Enquanto por aqui os chinelos havaianas podem ser encontrados em qualquer supermercado de esquina, no exterior a marca tem outro posicionamento. “No mercado internacional a Havaianas é considerada um acessório de moda”, afirma Funari. “Nossos esforços de venda lá são de sandálias na faixa de 20 a 25 dólares ou euros.” Um dos modelos que faz mais sucesso na Europa e nos Estados Unidos é a com a bandeirinha do Brasil. Este ano, em plena pandemia, foi inaugurada uma loja conceito da Havaianas na Carnaby Street, um dos polos da moda em Londres.
As colaborações com outras marcas, ou collabs no jargão da moda, ajudam a criar valor de marca. Isso tem se tornado cada vez mais comum nesse mercado. O exemplo sempre lembrado é o da associação entre a sofisticada Louis Vuitton e a label de streetwear Supreme. No caso da Havaianas, recentemente foi apresentada a terceira edição do chinelo de borracha com a maison francesa Sant Laurent. A peça foi criada pelo diretor artístico da grife Anthony Vacarelloe e está à venda apenas na loja Saint Laurent Rive Droite, em Paris.

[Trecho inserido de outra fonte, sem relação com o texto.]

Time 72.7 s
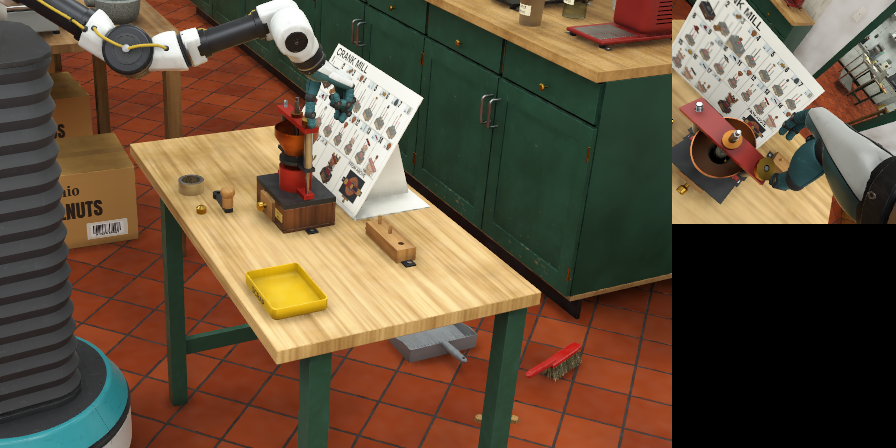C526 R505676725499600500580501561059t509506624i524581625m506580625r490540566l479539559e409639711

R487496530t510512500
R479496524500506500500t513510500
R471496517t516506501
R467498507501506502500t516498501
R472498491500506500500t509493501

É verdade que as parcerias têm sido feitas com marcas diversas, desde a fabricante de bonés New Era até a franquia de jogos Minecraft. Mas a premiunização é uma estratégia central da empresa, segundo Funari. No meio do ano, a Havaianas lançou sua sandália mais sofisticada até hoje. Trata-se da Tradi Zori, um calçado inspirado nas zoris, os milenares chinelos japoneses com sola de palha de arroz. Mais robusta, com camada tripla de borracha e formato mais quadrado, custa 239 reais, ou cerca de dez vezes o preço do modelo de entrada. Vale a curiosidade lembrar que o próprio chinelo havaiana, quando idealizado no começo dos anos 60, foi inspirado no modelinho japonês de palha.

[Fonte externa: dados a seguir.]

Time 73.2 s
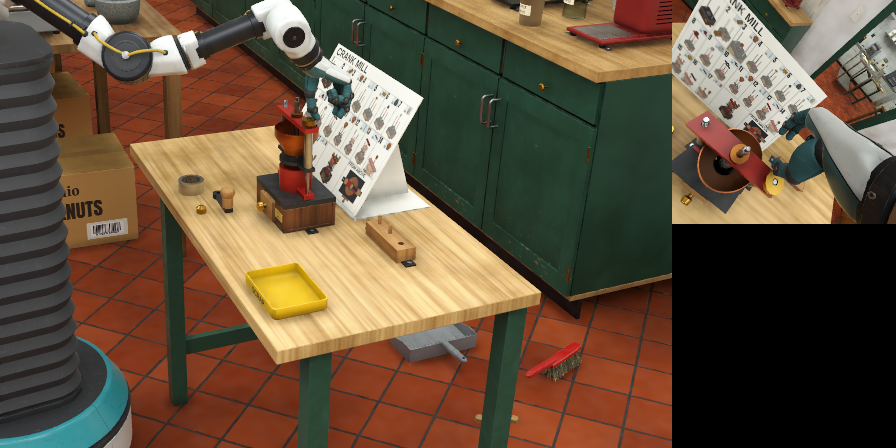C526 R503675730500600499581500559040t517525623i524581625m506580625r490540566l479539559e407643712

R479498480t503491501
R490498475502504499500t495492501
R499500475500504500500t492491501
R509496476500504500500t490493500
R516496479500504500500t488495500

“Queremos cada vez mais ser percebidos como uma marca de moda e nos aproximar do streetwear”, diz Funari. É o que os executivos da Alpargatas chamam de expansão da ocasião de uso. A Havaianas é onipresente na praia e está muito associada ao verão. O sonho da empresa, no entanto, é que os usuários encarem o calçado como uma opção também para ir ao cinema, ao restaurante e até mesmo no trabalho.
No ano passado, a Havaianas lançou uma campanha para incentivar as empresas a autorizar o chinelo como parte do dress code corporativo. Editores de moda passaram então a dar consultoria de estilo para os funcionários das companhias parceiras, ensinando como harmonizar jeans e camisas com chinelos de dedo. Chamado Havaianas Friendly, o movimento virou uma unidade de negócios independente dentro da Alpargatas. Já participaram da ação 27 companhias de setores diversos, entre elas a SAP, a Cogna (ex-Kroton) e a Klabin.
Em empresas mais tradicionais, as consultoras orientam os funcionários a usar, por exemplo, o modelo Soul Collection, que nada mais é do que uma alpargata de tecido com a inconfundível sola de borracha. O apelo urbano da Havaianas se traduz ainda na coleção de roupas. Lançada timidamente há cinco anos, a linha de vestuário estava disponível apenas em duas lojas conceito da marca, na rua Oscar Freire, em São Paulo, e na rua Garcia D’Ávila, no Rio de Janeiro. Hoje, calças, camisas, bermudas, camisetas e bonés estão à venda no site da marca e, segundo Funari, já representam uma fatia importante do faturamento.
A diversidade é um dos valores propagados pela Havaianas nesse movimento de ampliação da base de consumidores. Cerca de 20 linhas de calçados recentemente tiveram abolida a divisão de gênero no e-commerce e passaram a ter numeração estendida até 45/46. Parte da renda das vendas é direcionada para a All Out, movimento global em defesa dos direitos LGBT+.
A aposta imediata da Havaianas, no entanto, são a campanha de verão, chamada #pordiasmaishavaianas, e os kits de presentes para o Natal. Apesar de responder por uma porcentagem pequena das vendas, a presença online da Havaianas é também estratégica. Talvez não pela conversão, mas pelo impacto.